Partition Data
Partition is the process of dividing a data stream into multiple substreams, while preserving the event order within each substream as it appeared in the original stream.
Each substream created through partitioning maintains its own clock and timestamp, which are used internally by the streaming engine to calculate the watermark. Because each substream has an independent clock, its timestamp progression — and thus its stream processing — is isolated from other substreams.
Partitioning is essential for scenarios where different entities in a stream have unaligned clocks or timestamps.
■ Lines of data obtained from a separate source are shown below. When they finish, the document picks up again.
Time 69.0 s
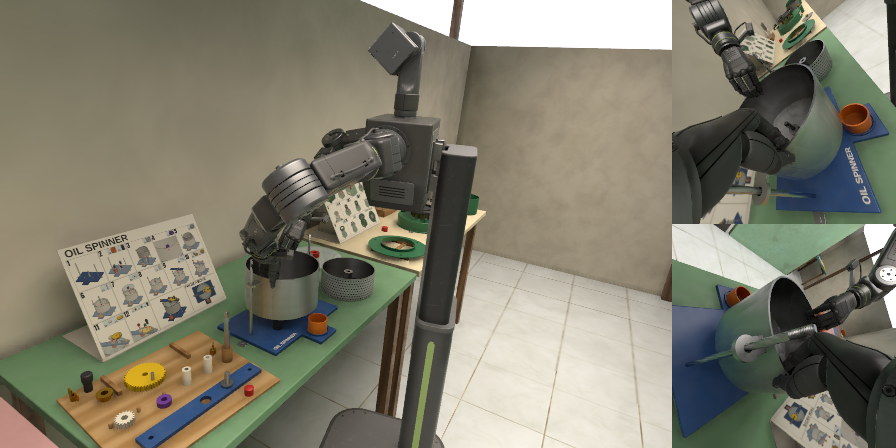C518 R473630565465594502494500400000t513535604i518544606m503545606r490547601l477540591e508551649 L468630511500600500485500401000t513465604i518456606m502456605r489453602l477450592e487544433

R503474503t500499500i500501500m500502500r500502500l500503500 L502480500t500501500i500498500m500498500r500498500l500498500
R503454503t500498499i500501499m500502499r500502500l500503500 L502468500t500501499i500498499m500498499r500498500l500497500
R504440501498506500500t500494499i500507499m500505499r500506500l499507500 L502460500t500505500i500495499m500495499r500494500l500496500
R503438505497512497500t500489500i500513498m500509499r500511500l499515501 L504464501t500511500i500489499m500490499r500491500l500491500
Without partitioning, performing time-based window operations (e.g., tumbling or hopping windows) across the entire stream could result in inaccurate aggregations or dropped events.
Syntax
SELECT ...
FROM ...
PARTITION BY col, ...
GROUP BY col1, col2, ...
EMIT ...;
Example
Consider a stream containing sensor metrics from 10,000 vehicles, all published into a single Kafka partition.
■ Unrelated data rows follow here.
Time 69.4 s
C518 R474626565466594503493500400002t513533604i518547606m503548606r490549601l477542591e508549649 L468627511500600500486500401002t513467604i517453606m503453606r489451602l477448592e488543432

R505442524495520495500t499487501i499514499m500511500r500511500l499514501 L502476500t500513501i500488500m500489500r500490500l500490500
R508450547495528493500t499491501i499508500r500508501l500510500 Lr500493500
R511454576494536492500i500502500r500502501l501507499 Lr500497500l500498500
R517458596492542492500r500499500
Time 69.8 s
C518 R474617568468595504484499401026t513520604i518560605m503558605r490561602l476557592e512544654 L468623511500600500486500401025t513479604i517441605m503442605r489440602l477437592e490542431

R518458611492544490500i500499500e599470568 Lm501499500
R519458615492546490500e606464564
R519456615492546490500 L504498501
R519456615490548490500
- Each vehicle’s onboard sensor generates timestamps based on its local clock, which may not be synchronized with others.
- You may also want to analyze driver behavior or performance metrics per vehicle individually.
By partitioning the stream using the vehicle_id
, Timeplus can create 10,000 substreams — one for each vehicle — ensuring:
- Event order is preserved per vehicle
- Each substream advances its watermark independently
- Windowing and aggregation can be performed correctly without data skipping or skew
CREATE STREAM trucks
(
lpn string, -- license plate number
lat float32, -- latitude
lon float32, -- longitude
spd float32, -- speed
mil float32, -- mileage
state string,
city string
);
SELECT
window_start,
lpn,
count()
FROM tumble(trucks, 2s)
PARTITION BY lpn
GROUP BY window_start, lpn;
Explanation:
- This query partitions the
trucks
stream by the license plate number (lpn
). - Each unique lpn forms an independent substream.
- A 2-second tumbling window is applied to each substream to count the number of events per truck.
Sample Events:
The following events come from two trucks (lic1 and lic2) whose timestamps are unaligned across regions.
-- Truck lic1 in San Francisco
insert into trucks(lpn, lat, lon, spd, mil, state, city, _tp_time) values ('lic1', 37.7749, 37.7749, 23.5, 12462, 'CA', 'San Francisco', '2015-10-01 13:00:44');
-- Truck lic2 in Manhattan
insert into trucks(lpn, lat, lon, spd, mil, state, city, _tp_time) values ('lic2', 40.7128, 74.0060, 32.3, 32567, 'NY', 'Manhattan', '2015-10-01 20:10:22');
-- Truck lic1 in San Francisco
insert into trucks(lpn, lat, lon, spd, mil, state, city, _tp_time) values ('lic1', 37.7341, 37.7258, 13.5, 12472, 'CA', 'San Francisco', '2015-10-01 13:00:45');
-- Truck lic2 in Manhattan
insert into trucks(lpn, lat, lon, spd, mil, state, city, _tp_time) values ('lic2', 40.7325, 74.0213, 32.4, 32570, 'NY', 'Manhattan', '2015-10-01 20:10:23');
-- Truck lic1 in San Francisco
insert into trucks(lpn, lat, lon, spd, mil, state, city, _tp_time) values ('lic1', 37.7719, 37.7730, 33.5, 12473, 'CA', 'San Francisco', '2015-10-01 13:00:46');
-- Truck lic2 in Manhattan
insert into trucks(lpn, lat, lon, spd, mil, state, city, _tp_time) values ('lic2', 40.7335, 74.0223, 12.3, 32581, 'NY', 'Manhattan', '2015-10-01 20:10:24');
Output:
┌────────────window_start─┬─lpn──┬─count()─┐
│ 2015-10-01 13:00:44.000 │ lic1 │ 2 │
└─────────────────────────┴──────┴─────────┘
┌────────────window_start─┬─lpn──┬─count()─┐
│ 2015-10-01 20:10:22.000 │ lic2 │ 2 │
└─────────────────────────┴──────┴─────────┘
Key Takeaway
Even though the two trucks (lic1
and lic2
) have unaligned clocks, partitioning ensures that:
- Each truck’s events are processed independently in its own substream.
- Tumbling windows operate correctly and in order per substream.
- There is no timestamp interference between trucks, avoiding data skew or dropped events.
Performance Considerations
The performance of partitioning is closely tied to the number of substreams created after partitioning. Each substream maintains its own independent watermark and timestamp, which increases memory and scheduling overhead as the number of partitions grows.
In practice, if you have a very large number of substreams, consider:
- Applying light data shuffling to balance the workload.
- Using high-performance sessionization techniques to optimize aggregation efficiency across partitions.